Senior Pentagon officials were quick to point out to selected Washington reporters that, over the past five years, Congress has cut administration requests for operating and maintenance funds by varying amounts—nearly $2 billion in 1975, just less than $1 billion for this year—because, as The New York Times said: “Those funds have no constituency, because they do not have the glamor of new weapons or equipment and do not provide the jobs in the home district.”
Other revelations showed that the state of unreadiness of front-line war planes had a naval parallel. The rate at which U.S. Atlantic fleet warships have been rated unsafe for extended sea operations because of critical shortages of trained men has more than tripled in the past four months, although the tempo of fleet operations is greatly increasing to meet new burdens in the Indian Ocean and the Caribbean.
An internal study made available to Congress last week showed that the U.S. Navy was short 20,000 petty officers—the most skilled enlisted people— and would be 15,500 short in 1985 even if the ambitious goals for re-enlistments in those categories are achieved. The authoritative Jane’s Fighting Ships pointed out this year that the navy will end 1980 with only 528 active combatant ships, compared with 976 at the end of the Vietnam War. Moreover, with the loss of seven Sea Stallion helicopters in Iran, the navy lost almost a quarter of its minesweeping capability, making it impossible, at least in the immediate future, for President Jimmy Carter to go ahead with his threat to mine the Iranian ports.
Of the three services, however, the army is, perhaps, the worst off. The National Guard has 352,000 men and women and the organized reserves have 194,000—180,500 short of the figure Pentagon planners say is the minimum needed for defence. The active army is 767,000 strong, about 10,000 short of the numbers needed simply to keep its bases going. The reasons are low pay and poor conditions. Again, Congress has refused to vote extra funds to improve the situation. Training-equipment also leaves a great deal to be desired. Much of it is far older than the men using it because modern weapons are too expensive for training purposes.

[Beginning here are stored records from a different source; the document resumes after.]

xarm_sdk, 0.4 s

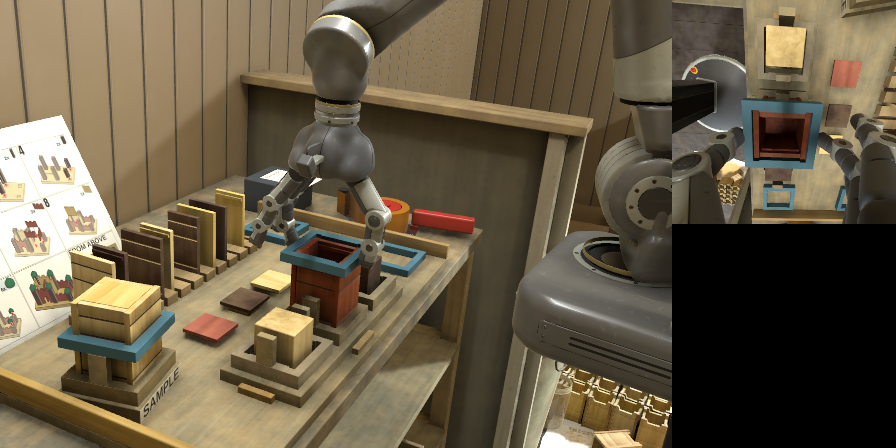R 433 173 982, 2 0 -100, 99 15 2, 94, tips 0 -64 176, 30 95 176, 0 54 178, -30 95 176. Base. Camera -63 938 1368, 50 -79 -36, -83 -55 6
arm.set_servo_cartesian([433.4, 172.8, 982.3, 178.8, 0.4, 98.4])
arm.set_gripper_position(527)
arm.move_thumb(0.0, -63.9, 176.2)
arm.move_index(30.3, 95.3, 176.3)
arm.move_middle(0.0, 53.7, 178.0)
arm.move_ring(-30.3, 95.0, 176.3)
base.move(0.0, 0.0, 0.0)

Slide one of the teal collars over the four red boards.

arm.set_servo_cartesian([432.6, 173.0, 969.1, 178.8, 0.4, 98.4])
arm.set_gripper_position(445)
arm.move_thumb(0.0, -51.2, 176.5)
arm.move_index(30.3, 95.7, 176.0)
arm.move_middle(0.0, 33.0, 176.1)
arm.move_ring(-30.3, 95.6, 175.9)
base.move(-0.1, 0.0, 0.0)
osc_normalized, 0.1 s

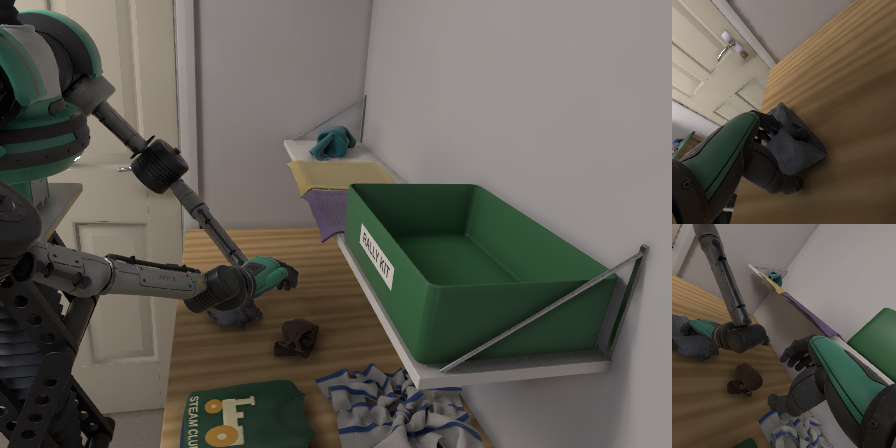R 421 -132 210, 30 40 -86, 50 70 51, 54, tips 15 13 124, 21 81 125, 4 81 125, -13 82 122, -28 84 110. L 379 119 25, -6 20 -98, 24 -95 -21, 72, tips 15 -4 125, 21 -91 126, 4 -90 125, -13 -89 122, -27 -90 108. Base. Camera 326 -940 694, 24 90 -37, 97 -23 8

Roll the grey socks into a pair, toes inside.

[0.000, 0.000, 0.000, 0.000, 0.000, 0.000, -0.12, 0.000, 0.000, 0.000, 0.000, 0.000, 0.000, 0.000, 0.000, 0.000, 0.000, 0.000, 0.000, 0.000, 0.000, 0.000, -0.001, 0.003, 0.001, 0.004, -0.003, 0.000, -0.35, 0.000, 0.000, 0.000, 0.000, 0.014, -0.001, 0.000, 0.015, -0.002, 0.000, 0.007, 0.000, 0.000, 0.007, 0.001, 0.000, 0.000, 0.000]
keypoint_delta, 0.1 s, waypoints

Apart from a lack of funds for maintenance and soldiers to do the work, the Pentagon was also complaining last week about the general standard and quality of what it receives from U.S. industry. A senior army officer cited a recent statement by David T. Kearns, president of Xerox, who wrote: “America’s dismal economic record during the last decade reflects, more than anything else, an astonishing decline in research and development, innovation and productive risk-taking.” Said a naval official: “Look at all the cars that
Detroit has to recall. The stuff we get is no different, even though we pay more for it.”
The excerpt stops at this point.